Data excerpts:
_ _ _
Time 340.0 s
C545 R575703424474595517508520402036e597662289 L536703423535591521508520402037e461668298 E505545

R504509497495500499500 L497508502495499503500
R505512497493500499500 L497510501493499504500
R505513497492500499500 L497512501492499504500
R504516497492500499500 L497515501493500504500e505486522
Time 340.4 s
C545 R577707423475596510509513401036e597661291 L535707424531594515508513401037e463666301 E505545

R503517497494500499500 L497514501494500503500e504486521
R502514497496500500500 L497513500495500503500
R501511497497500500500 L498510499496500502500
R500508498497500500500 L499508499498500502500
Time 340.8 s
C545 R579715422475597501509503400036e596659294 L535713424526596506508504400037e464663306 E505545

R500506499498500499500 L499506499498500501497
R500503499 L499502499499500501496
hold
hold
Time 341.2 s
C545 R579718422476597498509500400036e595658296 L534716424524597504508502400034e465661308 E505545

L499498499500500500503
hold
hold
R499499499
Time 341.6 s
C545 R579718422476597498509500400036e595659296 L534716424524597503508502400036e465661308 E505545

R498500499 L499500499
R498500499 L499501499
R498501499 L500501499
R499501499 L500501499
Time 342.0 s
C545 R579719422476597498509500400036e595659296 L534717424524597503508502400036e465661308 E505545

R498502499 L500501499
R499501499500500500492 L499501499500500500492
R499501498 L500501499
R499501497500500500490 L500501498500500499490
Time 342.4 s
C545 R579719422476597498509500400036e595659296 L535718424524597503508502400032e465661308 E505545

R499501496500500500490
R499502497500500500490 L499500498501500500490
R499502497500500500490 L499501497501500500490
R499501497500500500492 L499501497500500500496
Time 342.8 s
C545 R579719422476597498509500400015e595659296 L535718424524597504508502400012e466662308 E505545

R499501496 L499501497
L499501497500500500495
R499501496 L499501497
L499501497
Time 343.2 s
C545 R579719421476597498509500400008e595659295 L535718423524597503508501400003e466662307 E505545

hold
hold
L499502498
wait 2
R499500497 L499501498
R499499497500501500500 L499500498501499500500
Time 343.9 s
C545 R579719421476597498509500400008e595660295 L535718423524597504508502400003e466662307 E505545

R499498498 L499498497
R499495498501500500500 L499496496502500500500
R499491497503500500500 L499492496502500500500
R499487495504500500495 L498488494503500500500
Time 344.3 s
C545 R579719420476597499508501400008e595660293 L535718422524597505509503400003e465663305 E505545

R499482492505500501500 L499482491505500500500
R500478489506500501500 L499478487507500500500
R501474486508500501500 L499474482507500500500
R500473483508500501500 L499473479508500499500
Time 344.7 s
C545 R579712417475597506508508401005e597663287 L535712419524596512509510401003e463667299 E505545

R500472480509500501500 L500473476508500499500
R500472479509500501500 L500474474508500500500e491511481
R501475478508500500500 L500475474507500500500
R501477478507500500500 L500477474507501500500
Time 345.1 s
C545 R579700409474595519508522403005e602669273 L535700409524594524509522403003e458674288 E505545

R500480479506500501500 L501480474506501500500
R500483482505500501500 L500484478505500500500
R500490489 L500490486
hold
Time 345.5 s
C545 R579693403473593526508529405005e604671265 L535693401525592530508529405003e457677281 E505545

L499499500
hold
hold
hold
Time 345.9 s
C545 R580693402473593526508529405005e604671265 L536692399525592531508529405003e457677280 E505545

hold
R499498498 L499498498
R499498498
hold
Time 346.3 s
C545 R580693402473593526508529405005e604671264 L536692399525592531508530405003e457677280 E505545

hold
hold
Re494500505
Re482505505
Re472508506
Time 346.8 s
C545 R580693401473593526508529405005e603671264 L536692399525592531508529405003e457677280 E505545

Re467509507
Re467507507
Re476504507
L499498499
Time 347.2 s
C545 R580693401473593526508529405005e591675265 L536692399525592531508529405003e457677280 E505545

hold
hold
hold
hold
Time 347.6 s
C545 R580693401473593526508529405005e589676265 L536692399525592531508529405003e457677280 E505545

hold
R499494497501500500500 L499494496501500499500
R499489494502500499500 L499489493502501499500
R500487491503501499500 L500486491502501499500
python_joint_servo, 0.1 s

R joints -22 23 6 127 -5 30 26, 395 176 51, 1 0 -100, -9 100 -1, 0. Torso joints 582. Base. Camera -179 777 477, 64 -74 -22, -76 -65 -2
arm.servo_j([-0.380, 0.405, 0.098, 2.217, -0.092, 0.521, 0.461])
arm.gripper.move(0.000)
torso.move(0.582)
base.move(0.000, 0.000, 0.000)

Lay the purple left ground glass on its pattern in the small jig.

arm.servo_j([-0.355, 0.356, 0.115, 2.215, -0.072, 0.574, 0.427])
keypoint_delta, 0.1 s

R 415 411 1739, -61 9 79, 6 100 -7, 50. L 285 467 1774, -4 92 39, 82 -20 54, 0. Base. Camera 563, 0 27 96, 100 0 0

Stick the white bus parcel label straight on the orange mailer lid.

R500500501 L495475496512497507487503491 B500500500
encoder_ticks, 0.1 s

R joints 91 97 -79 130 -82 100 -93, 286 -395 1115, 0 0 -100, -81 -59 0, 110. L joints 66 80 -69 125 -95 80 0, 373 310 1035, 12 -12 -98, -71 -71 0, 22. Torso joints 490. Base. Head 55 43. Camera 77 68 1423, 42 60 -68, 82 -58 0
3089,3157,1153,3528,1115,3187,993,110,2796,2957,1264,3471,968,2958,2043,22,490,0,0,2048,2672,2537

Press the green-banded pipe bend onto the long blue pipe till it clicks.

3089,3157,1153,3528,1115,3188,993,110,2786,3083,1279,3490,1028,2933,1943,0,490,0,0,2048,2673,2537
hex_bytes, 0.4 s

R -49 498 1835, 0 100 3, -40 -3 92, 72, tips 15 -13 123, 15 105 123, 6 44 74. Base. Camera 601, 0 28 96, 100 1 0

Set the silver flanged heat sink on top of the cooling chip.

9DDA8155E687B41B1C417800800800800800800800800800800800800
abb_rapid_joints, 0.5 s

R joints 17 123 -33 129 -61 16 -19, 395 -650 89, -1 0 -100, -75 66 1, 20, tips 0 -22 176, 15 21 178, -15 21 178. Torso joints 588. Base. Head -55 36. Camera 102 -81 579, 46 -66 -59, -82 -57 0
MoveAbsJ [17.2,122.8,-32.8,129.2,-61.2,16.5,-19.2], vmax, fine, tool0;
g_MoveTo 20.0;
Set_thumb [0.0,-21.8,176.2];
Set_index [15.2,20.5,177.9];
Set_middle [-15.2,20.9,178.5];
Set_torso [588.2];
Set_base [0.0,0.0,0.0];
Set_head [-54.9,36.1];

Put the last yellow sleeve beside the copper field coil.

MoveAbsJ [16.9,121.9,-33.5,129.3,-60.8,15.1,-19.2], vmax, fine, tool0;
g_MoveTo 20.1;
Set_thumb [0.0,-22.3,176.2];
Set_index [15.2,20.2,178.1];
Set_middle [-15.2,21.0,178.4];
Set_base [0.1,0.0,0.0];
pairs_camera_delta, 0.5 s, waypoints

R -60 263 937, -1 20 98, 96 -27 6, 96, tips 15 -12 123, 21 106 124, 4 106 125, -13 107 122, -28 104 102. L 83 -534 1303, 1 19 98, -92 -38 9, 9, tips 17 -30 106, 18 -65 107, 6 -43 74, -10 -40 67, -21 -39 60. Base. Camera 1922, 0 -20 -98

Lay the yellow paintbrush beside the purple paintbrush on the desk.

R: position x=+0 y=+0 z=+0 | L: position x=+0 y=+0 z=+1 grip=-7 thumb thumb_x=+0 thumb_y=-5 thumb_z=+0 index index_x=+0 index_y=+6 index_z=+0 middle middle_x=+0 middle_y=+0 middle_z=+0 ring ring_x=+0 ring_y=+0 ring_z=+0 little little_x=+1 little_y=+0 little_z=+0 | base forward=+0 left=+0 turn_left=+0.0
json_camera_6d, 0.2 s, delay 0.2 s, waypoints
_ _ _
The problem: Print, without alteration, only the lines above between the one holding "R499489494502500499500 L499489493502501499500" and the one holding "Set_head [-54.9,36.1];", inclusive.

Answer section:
R499489494502500499500 L499489493502501499500
R500487491503501499500 L500486491502501499500
python_joint_servo, 0.1 s

R joints -22 23 6 127 -5 30 26, 395 176 51, 1 0 -100, -9 100 -1, 0. Torso joints 582. Base. Camera -179 777 477, 64 -74 -22, -76 -65 -2
arm.servo_j([-0.380, 0.405, 0.098, 2.217, -0.092, 0.521, 0.461])
arm.gripper.move(0.000)
torso.move(0.582)
base.move(0.000, 0.000, 0.000)

Lay the purple left ground glass on its pattern in the small jig.

arm.servo_j([-0.355, 0.356, 0.115, 2.215, -0.072, 0.574, 0.427])
keypoint_delta, 0.1 s

R 415 411 1739, -61 9 79, 6 100 -7, 50. L 285 467 1774, -4 92 39, 82 -20 54, 0. Base. Camera 563, 0 27 96, 100 0 0

Stick the white bus parcel label straight on the orange mailer lid.

R500500501 L495475496512497507487503491 B500500500
encoder_ticks, 0.1 s

R joints 91 97 -79 130 -82 100 -93, 286 -395 1115, 0 0 -100, -81 -59 0, 110. L joints 66 80 -69 125 -95 80 0, 373 310 1035, 12 -12 -98, -71 -71 0, 22. Torso joints 490. Base. Head 55 43. Camera 77 68 1423, 42 60 -68, 82 -58 0
3089,3157,1153,3528,1115,3187,993,110,2796,2957,1264,3471,968,2958,2043,22,490,0,0,2048,2672,2537

Press the green-banded pipe bend onto the long blue pipe till it clicks.

3089,3157,1153,3528,1115,3188,993,110,2786,3083,1279,3490,1028,2933,1943,0,490,0,0,2048,2673,2537
hex_bytes, 0.4 s

R -49 498 1835, 0 100 3, -40 -3 92, 72, tips 15 -13 123, 15 105 123, 6 44 74. Base. Camera 601, 0 28 96, 100 1 0

Set the silver flanged heat sink on top of the cooling chip.

9DDA8155E687B41B1C417800800800800800800800800800800800800
abb_rapid_joints, 0.5 s

R joints 17 123 -33 129 -61 16 -19, 395 -650 89, -1 0 -100, -75 66 1, 20, tips 0 -22 176, 15 21 178, -15 21 178. Torso joints 588. Base. Head -55 36. Camera 102 -81 579, 46 -66 -59, -82 -57 0
MoveAbsJ [17.2,122.8,-32.8,129.2,-61.2,16.5,-19.2], vmax, fine, tool0;
g_MoveTo 20.0;
Set_thumb [0.0,-21.8,176.2];
Set_index [15.2,20.5,177.9];
Set_middle [-15.2,20.9,178.5];
Set_torso [588.2];
Set_base [0.0,0.0,0.0];
Set_head [-54.9,36.1];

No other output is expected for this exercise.